Çalışanların aklındaki o soru: Ofise gittiğimize değiyor mu?
Yöneticilerin de kendi görevleri ve çalışanların beklentileri arasında bocaladığı görülüyor. Çalışanlarla yakın teması kaybettiklerine inanan yöneticiler, ekiplere yardım edebilecek güçte de olmadıklarını düşünüyorlar. Türkiye’de faaliyet gösteren çalışanların büyük bir çoğunluğu hibrit çalışma modelini benimsemiş olsa da, Microsoft Çalışma Endeksi çalışanların ofise neden ve ne zaman gitmeleri gerektiği konusunda çok emin olmadıklarını ortaya koyuyor. Öte yandan ofise gidip gelmek için harcanan sürenin gereksiz olduğunu ve bu süreyi ailesiyle kaliteli zaman geçirmek için kullanmayı tercih edeceklerini ifade eden çalışanların sayısı da oldukça fazla. Bu noktada liderler ofisin rolünü yeniden tanımlayarak ofise neden, ne zaman ve ne sıklıkta gidileceğiyle ilgili net bir açıklama yapmanın zorluğuyla yüz yüze geliyor. Endekse göre takım çalışmasına yeni normlar getirmeyi başaran şirketlerin sayısı çok az.
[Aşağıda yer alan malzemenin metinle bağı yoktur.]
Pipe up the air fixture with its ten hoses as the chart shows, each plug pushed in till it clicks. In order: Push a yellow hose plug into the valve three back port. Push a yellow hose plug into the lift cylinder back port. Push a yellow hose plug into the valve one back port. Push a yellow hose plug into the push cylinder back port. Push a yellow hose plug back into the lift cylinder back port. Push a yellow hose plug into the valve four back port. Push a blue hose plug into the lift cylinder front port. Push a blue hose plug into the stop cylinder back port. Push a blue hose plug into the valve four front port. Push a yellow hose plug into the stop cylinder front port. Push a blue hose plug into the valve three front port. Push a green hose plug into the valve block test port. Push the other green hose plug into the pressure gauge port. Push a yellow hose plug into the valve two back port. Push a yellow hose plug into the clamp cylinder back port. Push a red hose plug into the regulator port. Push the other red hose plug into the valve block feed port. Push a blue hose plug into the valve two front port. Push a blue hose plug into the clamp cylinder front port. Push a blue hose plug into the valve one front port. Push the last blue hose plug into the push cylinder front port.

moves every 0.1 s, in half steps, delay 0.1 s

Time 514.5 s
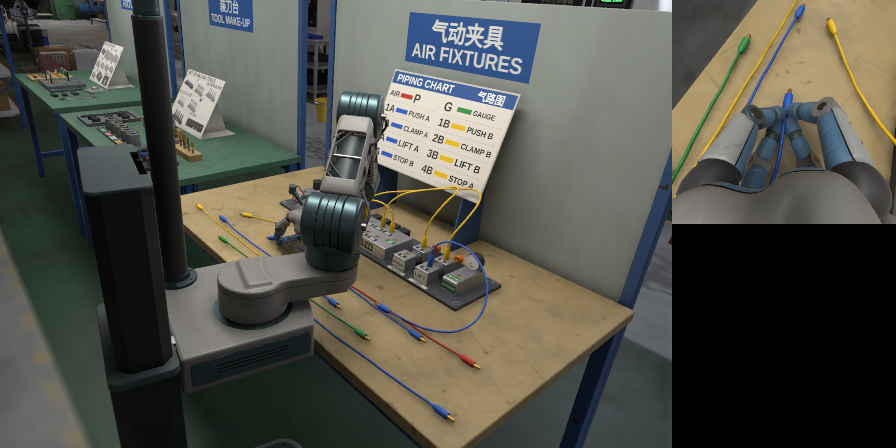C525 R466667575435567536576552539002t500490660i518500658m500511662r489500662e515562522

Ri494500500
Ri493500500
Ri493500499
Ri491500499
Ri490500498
Yaratılan etki harcanan mesaiden daha önemli
Esnek çalışmaya geçişten sonra verimliliğin pandemi öncesiyle aynı seviyede kaldığı veya arttığı bilinse de iş-yaşam dengesinin bozulmaması için ekstra önlem alınması gerekiyor; aksi takdirde esnek çalışma, dijital yorgunluğu artırıyor. Ortalama bir Teams kullanıcısının mesai sonrası ve hafta sonu çalışmaları geçtiğimiz iki senelik süreçte gözle görülür ölçüde artmış durumda. Şubat 2020’den bu yana, Teams kullanıcılarının haftalık toplantı saatlerinde yüzde 252’ye varan bir artış kaydediliyor. Verimliliğin ölçümüne ilişkin görüşler değişirken, çalışanlar da bu tablonun tersine çevrilebilmesi için liderlerin etkiyi aktivitenin önünde tutmaya başlaması gerektiğine inanıyor.